All NeuralForecast models work out of the box with sensible default parameters. However, to achieve optimal forecasting performance on your specific dataset, hyperparameter optimization is highly recommended. Hyperparameter optimization is the process of automatically finding the best configuration for a model by systematically exploring different combinations of parameters such as learning rate, hidden layer sizes, number of layers, and other architectural choices. Unlike model parameters that are learned during training, hyperparameters must be set before training begins. NeuralForecast provides AutoModel classes that automate this optimization process. Each AutoModel wraps a corresponding forecasting model and uses techniques like grid search, random search, or Bayesian optimization to explore the hyperparameter space and identify the configuration that minimizes validation loss.

BaseAuto Class

All AutoModel classes inherit from BaseAuto, which provides a unified interface for hyperparameter optimization. BaseAuto handles the complete optimization workflow:
  1. Search Space Definition: Defines which hyperparameters to explore and their ranges
  2. Temporal Cross-Validation: Splits data temporally to avoid look-ahead bias
  3. Training & Evaluation: Runs multiple trials with different hyperparameter configurations
  4. Model Selection: Selects the configuration with the best validation performance
  5. Refitting: Trains the final model with optimal hyperparameters
The optimization process uses temporal cross-validation where the validation set sequentially precedes the test set. This ensures that hyperparameter selection is based on realistic forecasting scenarios. The validation loss guides the selection process, so it’s important that the validation period is representative of future forecasting conditions.

BaseAuto

BaseAuto(
    cls_model,
    h,
    loss,
    valid_loss,
    config,
    search_alg=BasicVariantGenerator(random_state=1),
    num_samples=10,
    cpus=cpu_count(),
    gpus=torch.cuda.device_count(),
    refit_with_val=False,
    verbose=False,
    alias=None,
    backend="ray",
    callbacks=None,
)
Bases: LightningModule Class for Automatic Hyperparameter Optimization, it builds on top of ray to give access to a wide variety of hyperparameter optimization tools ranging from classic grid search, to Bayesian optimization and HyperBand algorithm.
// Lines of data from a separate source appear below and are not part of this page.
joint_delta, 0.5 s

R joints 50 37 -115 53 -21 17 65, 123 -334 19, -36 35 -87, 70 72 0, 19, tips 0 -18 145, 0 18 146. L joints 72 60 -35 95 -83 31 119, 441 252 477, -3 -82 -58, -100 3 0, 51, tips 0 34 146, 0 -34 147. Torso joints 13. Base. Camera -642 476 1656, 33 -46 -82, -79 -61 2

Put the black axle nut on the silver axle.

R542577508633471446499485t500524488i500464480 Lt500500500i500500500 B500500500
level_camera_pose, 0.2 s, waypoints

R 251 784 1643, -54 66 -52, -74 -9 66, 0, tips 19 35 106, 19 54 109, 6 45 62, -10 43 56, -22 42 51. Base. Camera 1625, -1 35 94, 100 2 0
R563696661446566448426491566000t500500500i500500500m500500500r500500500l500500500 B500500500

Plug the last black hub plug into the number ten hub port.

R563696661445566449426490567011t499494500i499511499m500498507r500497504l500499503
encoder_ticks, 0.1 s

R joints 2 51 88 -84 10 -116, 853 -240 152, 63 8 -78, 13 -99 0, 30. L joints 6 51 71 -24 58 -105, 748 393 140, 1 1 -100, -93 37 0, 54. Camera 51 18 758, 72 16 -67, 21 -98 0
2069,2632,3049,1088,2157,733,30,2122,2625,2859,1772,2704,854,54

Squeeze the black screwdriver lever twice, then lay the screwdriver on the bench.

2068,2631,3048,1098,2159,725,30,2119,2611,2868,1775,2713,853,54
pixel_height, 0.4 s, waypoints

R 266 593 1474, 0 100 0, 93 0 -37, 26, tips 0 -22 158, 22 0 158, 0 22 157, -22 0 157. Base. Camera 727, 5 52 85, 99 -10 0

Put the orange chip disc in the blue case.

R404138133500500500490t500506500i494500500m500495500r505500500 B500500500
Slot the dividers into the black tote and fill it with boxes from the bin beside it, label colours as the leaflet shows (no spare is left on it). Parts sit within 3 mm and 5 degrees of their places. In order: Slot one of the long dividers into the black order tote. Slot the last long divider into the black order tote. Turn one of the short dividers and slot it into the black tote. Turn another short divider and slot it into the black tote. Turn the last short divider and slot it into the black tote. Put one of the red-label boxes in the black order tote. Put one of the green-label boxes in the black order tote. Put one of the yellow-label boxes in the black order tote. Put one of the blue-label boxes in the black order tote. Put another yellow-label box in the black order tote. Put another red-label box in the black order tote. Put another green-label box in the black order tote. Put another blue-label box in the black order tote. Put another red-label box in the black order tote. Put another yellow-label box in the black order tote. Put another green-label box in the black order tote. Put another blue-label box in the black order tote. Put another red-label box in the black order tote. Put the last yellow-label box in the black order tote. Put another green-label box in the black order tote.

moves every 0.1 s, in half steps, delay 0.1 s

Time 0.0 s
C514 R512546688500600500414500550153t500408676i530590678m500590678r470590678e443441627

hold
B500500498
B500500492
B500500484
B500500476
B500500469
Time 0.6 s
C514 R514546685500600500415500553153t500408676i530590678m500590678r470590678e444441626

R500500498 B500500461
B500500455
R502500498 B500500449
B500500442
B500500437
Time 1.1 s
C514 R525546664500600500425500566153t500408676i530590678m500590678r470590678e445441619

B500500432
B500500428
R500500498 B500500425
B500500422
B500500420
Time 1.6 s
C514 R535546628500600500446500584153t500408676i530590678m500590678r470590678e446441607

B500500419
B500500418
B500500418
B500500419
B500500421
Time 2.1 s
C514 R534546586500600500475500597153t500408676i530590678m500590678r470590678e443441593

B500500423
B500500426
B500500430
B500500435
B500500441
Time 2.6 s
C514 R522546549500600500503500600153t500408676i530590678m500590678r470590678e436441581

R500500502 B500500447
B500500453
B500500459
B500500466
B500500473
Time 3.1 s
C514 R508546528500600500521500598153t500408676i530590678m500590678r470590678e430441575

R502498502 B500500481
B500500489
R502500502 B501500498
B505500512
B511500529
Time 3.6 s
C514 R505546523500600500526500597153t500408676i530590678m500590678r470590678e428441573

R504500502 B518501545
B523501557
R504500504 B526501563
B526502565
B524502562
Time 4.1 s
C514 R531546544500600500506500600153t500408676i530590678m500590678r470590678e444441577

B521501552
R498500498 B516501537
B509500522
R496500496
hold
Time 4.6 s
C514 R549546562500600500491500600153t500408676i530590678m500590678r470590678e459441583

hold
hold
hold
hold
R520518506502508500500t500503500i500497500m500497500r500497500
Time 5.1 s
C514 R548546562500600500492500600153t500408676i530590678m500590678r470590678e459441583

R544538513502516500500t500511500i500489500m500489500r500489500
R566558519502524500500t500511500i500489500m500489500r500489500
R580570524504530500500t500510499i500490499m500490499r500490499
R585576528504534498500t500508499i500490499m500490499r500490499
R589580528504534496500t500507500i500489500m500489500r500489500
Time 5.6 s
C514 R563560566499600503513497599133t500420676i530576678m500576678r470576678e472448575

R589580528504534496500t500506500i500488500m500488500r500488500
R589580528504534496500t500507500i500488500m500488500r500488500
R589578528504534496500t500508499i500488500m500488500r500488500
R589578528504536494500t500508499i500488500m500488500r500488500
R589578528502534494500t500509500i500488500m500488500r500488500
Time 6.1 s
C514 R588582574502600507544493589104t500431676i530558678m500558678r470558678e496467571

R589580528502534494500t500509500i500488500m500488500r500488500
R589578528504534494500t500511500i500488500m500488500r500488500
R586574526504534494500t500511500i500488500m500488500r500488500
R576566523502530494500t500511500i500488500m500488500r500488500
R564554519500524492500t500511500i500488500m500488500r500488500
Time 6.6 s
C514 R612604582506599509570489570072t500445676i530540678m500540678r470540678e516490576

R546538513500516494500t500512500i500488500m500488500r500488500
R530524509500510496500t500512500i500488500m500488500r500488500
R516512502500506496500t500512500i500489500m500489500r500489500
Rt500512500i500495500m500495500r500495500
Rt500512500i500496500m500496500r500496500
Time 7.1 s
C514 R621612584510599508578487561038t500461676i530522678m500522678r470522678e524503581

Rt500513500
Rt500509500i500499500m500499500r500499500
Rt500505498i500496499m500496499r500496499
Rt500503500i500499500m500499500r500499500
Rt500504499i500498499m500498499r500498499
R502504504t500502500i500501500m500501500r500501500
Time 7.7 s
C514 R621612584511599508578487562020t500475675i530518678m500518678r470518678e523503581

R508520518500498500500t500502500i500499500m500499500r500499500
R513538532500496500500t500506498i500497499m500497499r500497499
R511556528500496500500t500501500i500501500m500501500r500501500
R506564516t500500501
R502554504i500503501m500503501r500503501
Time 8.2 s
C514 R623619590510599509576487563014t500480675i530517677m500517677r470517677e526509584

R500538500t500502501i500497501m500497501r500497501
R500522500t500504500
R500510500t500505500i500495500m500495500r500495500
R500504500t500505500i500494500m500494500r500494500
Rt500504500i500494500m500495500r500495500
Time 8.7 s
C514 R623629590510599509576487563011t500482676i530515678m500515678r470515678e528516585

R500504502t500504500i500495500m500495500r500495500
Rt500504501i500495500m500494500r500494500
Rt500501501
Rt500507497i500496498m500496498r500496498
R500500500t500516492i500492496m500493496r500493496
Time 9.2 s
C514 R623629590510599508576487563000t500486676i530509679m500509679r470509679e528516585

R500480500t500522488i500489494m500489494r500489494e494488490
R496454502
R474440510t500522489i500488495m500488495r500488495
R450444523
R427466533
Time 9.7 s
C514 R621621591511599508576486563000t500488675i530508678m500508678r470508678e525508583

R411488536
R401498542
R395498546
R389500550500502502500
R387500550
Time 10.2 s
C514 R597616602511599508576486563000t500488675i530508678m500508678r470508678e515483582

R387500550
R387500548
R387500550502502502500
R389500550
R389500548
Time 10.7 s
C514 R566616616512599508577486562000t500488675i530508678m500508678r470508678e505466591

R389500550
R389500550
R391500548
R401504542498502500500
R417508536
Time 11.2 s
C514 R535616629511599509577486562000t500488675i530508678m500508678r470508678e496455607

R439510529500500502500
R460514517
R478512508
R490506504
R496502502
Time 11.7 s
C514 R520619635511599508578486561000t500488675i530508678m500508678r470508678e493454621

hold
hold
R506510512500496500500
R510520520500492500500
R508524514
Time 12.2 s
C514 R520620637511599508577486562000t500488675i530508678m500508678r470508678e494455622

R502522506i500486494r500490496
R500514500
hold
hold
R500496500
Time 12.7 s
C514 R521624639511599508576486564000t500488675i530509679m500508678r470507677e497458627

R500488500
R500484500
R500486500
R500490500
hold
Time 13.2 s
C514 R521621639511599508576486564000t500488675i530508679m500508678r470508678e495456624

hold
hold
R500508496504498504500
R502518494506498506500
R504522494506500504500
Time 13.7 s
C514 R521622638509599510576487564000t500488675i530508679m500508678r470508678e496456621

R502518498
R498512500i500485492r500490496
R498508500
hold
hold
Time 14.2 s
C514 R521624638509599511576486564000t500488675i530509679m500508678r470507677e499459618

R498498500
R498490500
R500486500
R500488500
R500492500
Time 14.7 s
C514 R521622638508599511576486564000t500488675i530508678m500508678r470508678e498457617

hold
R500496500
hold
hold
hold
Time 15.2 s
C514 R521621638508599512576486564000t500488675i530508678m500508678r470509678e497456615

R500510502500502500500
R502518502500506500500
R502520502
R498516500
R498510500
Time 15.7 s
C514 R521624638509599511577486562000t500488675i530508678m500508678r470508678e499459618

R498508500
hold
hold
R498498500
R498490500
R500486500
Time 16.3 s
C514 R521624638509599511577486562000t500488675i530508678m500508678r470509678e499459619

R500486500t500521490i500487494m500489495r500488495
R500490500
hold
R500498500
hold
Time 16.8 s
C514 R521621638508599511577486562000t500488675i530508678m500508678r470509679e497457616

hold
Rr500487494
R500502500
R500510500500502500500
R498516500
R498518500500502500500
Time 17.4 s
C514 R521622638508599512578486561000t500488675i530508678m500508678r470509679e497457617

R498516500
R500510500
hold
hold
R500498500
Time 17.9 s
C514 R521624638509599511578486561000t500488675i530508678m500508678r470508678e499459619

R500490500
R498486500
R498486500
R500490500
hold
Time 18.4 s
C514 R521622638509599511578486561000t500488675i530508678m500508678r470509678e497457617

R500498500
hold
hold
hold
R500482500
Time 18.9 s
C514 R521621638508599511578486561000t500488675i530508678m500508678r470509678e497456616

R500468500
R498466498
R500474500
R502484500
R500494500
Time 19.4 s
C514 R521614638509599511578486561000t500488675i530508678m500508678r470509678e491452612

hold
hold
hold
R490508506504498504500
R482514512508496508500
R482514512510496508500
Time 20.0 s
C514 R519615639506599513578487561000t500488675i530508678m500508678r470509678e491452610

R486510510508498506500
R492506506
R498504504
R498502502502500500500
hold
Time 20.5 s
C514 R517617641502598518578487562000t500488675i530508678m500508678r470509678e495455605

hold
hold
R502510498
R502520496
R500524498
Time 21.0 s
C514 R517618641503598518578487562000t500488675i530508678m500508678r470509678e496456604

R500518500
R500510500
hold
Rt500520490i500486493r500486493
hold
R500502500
The validation loss to be optimized is defined by the config['loss'] dictionary value, the config also contains the rest of the hyperparameter search space. It is important to note that the success of this hyperparameter optimization heavily relies on a strong correlation between the validation and test periods. Parameters:
NameTypeDescriptionDefault
cls_modelPyTorch/PyTorchLightning modelSee neuralforecast.models collection here.required
hintForecast horizonrequired
lossPyTorch moduleInstantiated train loss class from losses collection.required
valid_lossPyTorch moduleInstantiated valid loss class from losses collection.required
configdict or callableDictionary with ray.tune defined search space or function that takes an optuna trial and returns a configuration dict.required
search_algray.tune.search variant or optuna.samplerFor ray see https://docs.ray.io/en/latest/tune/api_docs/suggestion.html For optuna see https://optuna.readthedocs.io/en/stable/reference/samplers/index.html.BasicVariantGenerator(random_state=1)
num_samplesintNumber of hyperparameter optimization steps/samples.10
cpusintNumber of cpus to use during optimization. Only used with ray tune.cpu_count()
gpusintNumber of gpus to use during optimization, default all available. Only used with ray tune.device_count()
refit_with_valboolRefit of best model should preserve val_size.False
verboseboolTrack progress.False
aliasstrCustom name of the model.None
backendstrBackend to use for searching the hyperparameter space, can be either ‘ray’ or ‘optuna’.‘ray’
callbackslist of callableList of functions to call during the optimization process. ray reference: https://docs.ray.io/en/latest/tune/tutorials/tune-metrics.html optuna reference: https://optuna.readthedocs.io/en/stableNone

2. Available AutoModels

NeuralForecast provides 34 AutoModel variants, each wrapping a specific forecasting model with automatic hyperparameter optimization. Each AutoModel has a default_config attribute that defines sensible search spaces for its corresponding model.

RNN-Based Models

Recurrent neural networks for sequential forecasting:

Transformer-Based Models

Attention-based architectures for capturing complex temporal patterns:

CNN-Based Models

Convolutional architectures for local pattern recognition:

Linear and MLP Models

Simple yet effective linear and feed-forward architectures:

Specialized Models

Models designed for specific forecasting scenarios:

3. Usage Examples

Data Preparation

First, prepare your time series data and create a TimeSeriesDataset:
import numpy as np
import pandas as pd
from neuralforecast.tsdataset import TimeSeriesDataset
from neuralforecast.utils import AirPassengersDF as Y_df

# Split data temporally: train and test
Y_train_df = Y_df[Y_df.ds <= '1959-12-31']  # 132 train observations
Y_test_df = Y_df[Y_df.ds > '1959-12-31']    # 12 test observations

# Create TimeSeriesDataset
dataset, *_ = TimeSeriesDataset.from_df(Y_train_df)

Basic Usage

The simplest way to use an AutoModel is with its default search space:
from neuralforecast.auto import AutoRNN

# Use your own config or AutoRNN.default_config
config = dict(max_steps=1, val_check_steps=1, input_size=-1, encoder_hidden_size=8)
model = AutoRNN(h=12, config=config, num_samples=1, cpus=1)

# Fit and predict
model.fit(dataset=dataset, val_size=12)
y_hat = model.predict(dataset=dataset)

Hierarchical Forecasting with AutoHINT

AutoHINT combines hyperparameter optimization with hierarchical reconciliation. This is useful when forecasting hierarchical time series (e.g., product hierarchies, geographic hierarchies).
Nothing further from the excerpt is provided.